Перечитывая Чехова
Шрифт:
Дело не только в таланте, да и трудно установить размеры способностей, отпущенных человеку. Различные энциклопедии пытаются это делать, деля авторов на категории: «великий», «выдающийся», «крупный» и просто «писатель»; но звания не бесспорны, да и не долговечны; посмотришь, и в новом издании «писатель» стал «выдающимся», а «выдающийся» разжалован в «крупного».

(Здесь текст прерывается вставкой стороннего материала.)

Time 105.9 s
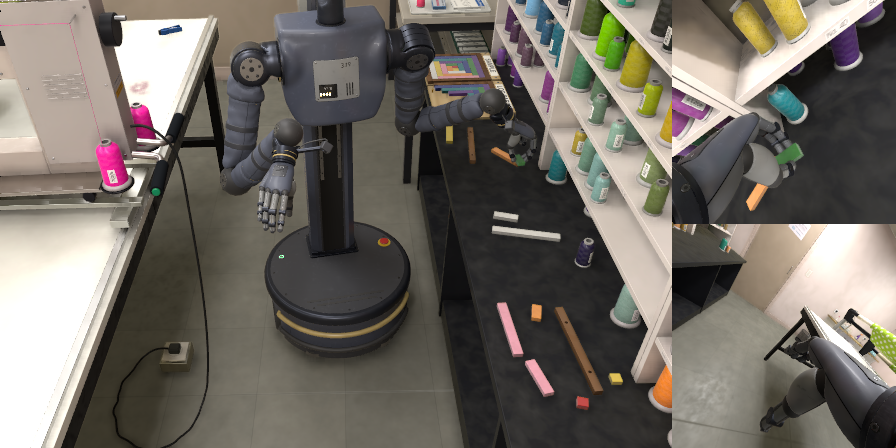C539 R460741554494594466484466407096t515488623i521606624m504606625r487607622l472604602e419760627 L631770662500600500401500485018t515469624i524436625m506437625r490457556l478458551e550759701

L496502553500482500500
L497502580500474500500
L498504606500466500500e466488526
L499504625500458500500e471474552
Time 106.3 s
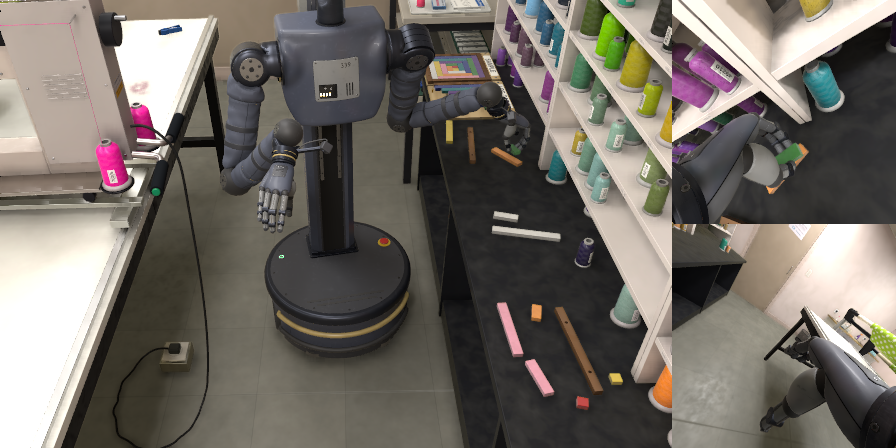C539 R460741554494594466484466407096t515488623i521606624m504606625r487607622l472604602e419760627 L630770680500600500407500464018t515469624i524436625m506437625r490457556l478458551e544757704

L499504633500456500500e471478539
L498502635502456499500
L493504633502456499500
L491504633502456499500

Любовь к писателям прошлого зависит прежде всего от их близости к душевному миру читателя. Когда художественное произведение воспринимается только как картина далекой эпохи, любовь уступает место холодному признанию наблюдательности, общественных заслуг, таланта, мастерства.

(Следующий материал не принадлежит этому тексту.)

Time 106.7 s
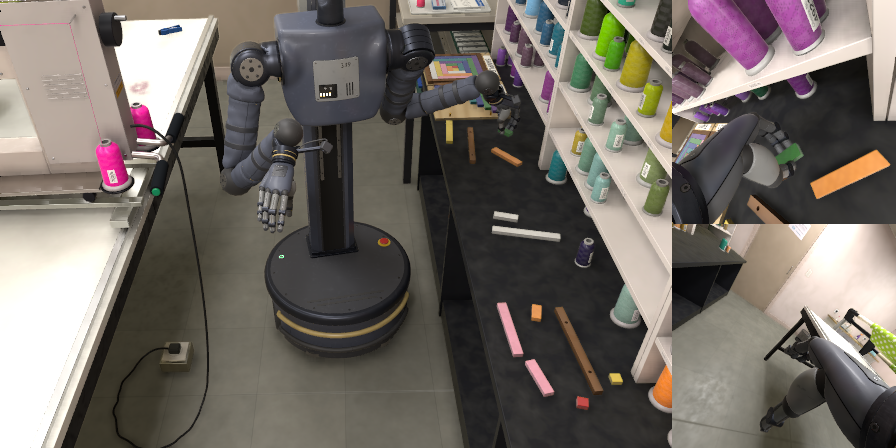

Какое нам дело до интриг двора, где терзался Гамлет? Неужели сотни миллионов читают «Красное и черное» для того, чтобы узнать как выглядело французское общество конца двадцатых годов XIX века? Кто посмеет утверждать, что «Дон–Кихот» много веков волнует человечество, потому что представляет собой сатиру на рыцарские романы, которыми увлекались испанцы в XVI веке? Мне скажут, что я ломлюсь в открытую дверь, что сила великих произведений искусства в том, что они правдиво показывают прошлое и вместе с тем радуют людей любой эпохи красотой описаний, мастерским построением, гармонией. А на мой взгляд, все это не объяснение, но произвольная выдача лестных эпитетов. Если произведение искусства, каким бы гениальным оно ни было, по своей идее, по раскрытию характеров, по вложенной в него страсти расходится с идеями, с природой, с чувствами последующих поколений, то оно теряет притягательную силу. Корнель и Расин потрясали людей добрых двести лет, но для романтиков XIX столетия стали непонятными, напыщенными, лживыми. Готическая архитектура четыреста лет поносилась всеми просвещенными умами. Болонская школа живописи представлялась людям XVII века вершиной искусства, а людям XX века кажется ремесленничеством и эклектизмом.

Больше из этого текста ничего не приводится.